The Urinary System
Table of Contents
Asclepiades absurdly believes that the urine passes through the kidneys.
If we are not going to grant the kidneys a faculty for attracting this particular quality, as Hippocrates held, we shall discover no other reason.
The kidneys must attract the urine, or the veins must propel it if it does not move of itself.
But if the veins did exert a propulsive action when they contract, they would squeeze out into the kidneys not merely the urine, but along with it the whole of the blood which they contain.
If this is impossible, as we shall show, the remaining explanation is that the kidneys do exert traction.
How is propulsion by the veins impossible?
The situation of the kidneys is against it.
They do not occupy a position beneath the hollow vein [vena cava] as does the sieve-like [ethmoid] passage in the nose and palate in relation to the surplus matter from the brain.
They are situated on both sides of it.
Besides, if the kidneys are like sieves, and readily let the thinner serous [whey-like] portion through, and keep out the thicker portion, then the whole of the blood contained in the vena cava must go to them, just as the whole of the wine is thrown into the filters.
The example of milk being made into cheese will show clearly what I mean.
For this, too, although it is all thrown into the wicker strainers, does not all percolate through; such part of it as is too fine in proportion to the width of the meshes passes downwards, and this is called whey [serum]; the remaining thick portion which is destined to become cheese cannot get down, since the pores of the strainers will not admit it.
Thus it is that, if the blood-serum has similarly to percolate through the kidneys, the whole of the blood must come to them, and not merely one part of it.
What, then, is the appearance as found on dissection?
One division of the vena cava is carried upwards to the heart, and the other mounts upon the spine and extends along its whole length as far as the legs.
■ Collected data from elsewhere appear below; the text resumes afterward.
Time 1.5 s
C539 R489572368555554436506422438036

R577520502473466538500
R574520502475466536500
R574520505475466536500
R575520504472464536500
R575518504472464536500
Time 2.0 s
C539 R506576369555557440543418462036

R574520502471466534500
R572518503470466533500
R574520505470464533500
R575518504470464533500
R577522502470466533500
Thus one division does not even come near the kidneys, while the other approaches them but is certainly not inserted into them.
If the blood were destined to be purified by them as if they were sieves, the whole of it would have to fall into them, the thin part being thereafter conveyed downwards, and the thick part retained above.
But this is not so.
The kidneys lie on either side of the vena cava.
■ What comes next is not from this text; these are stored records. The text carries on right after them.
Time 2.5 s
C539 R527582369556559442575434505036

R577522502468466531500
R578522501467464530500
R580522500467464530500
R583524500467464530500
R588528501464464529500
They therefore do not act like sieves, filtering fluid sent to them by the vena cava, and themselves contributing no force.
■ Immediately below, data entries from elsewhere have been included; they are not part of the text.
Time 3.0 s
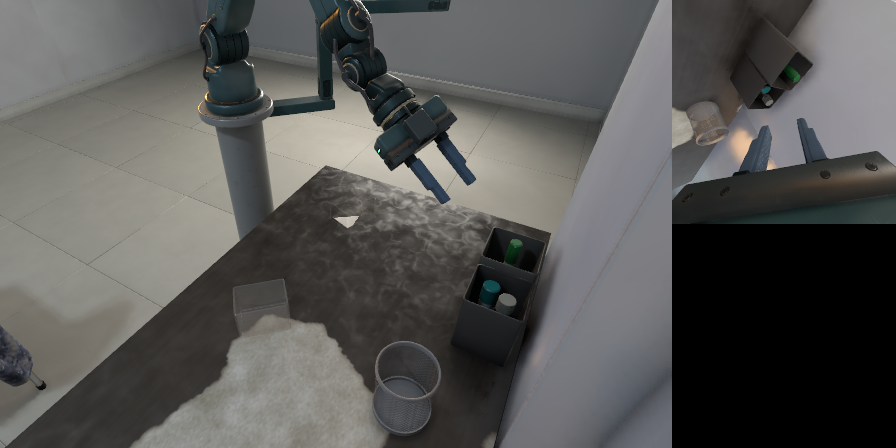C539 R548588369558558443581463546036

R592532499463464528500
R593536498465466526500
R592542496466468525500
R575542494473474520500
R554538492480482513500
They obviously exert traction; for this is the only remaining alternative.
How, then, do they exert this traction?
Epicurus believes that all attraction happens through the rebounds and entanglements of atoms.
it would be certainly better to maintain that the kidneys have no attractive action at all;
His theory would be much more ridiculous than the theory of the lodestone [magnet], mentioned earlier.
Attraction occurs in the way Hippocrates laid down.
My point is that the secretion of urine is the attraction by the kidneys.
For if it be granted that there is any attractive faculty at all in those things which are governed by Nature, a person who attempted to say anything else about the absorption of nutriment would be considered a fool.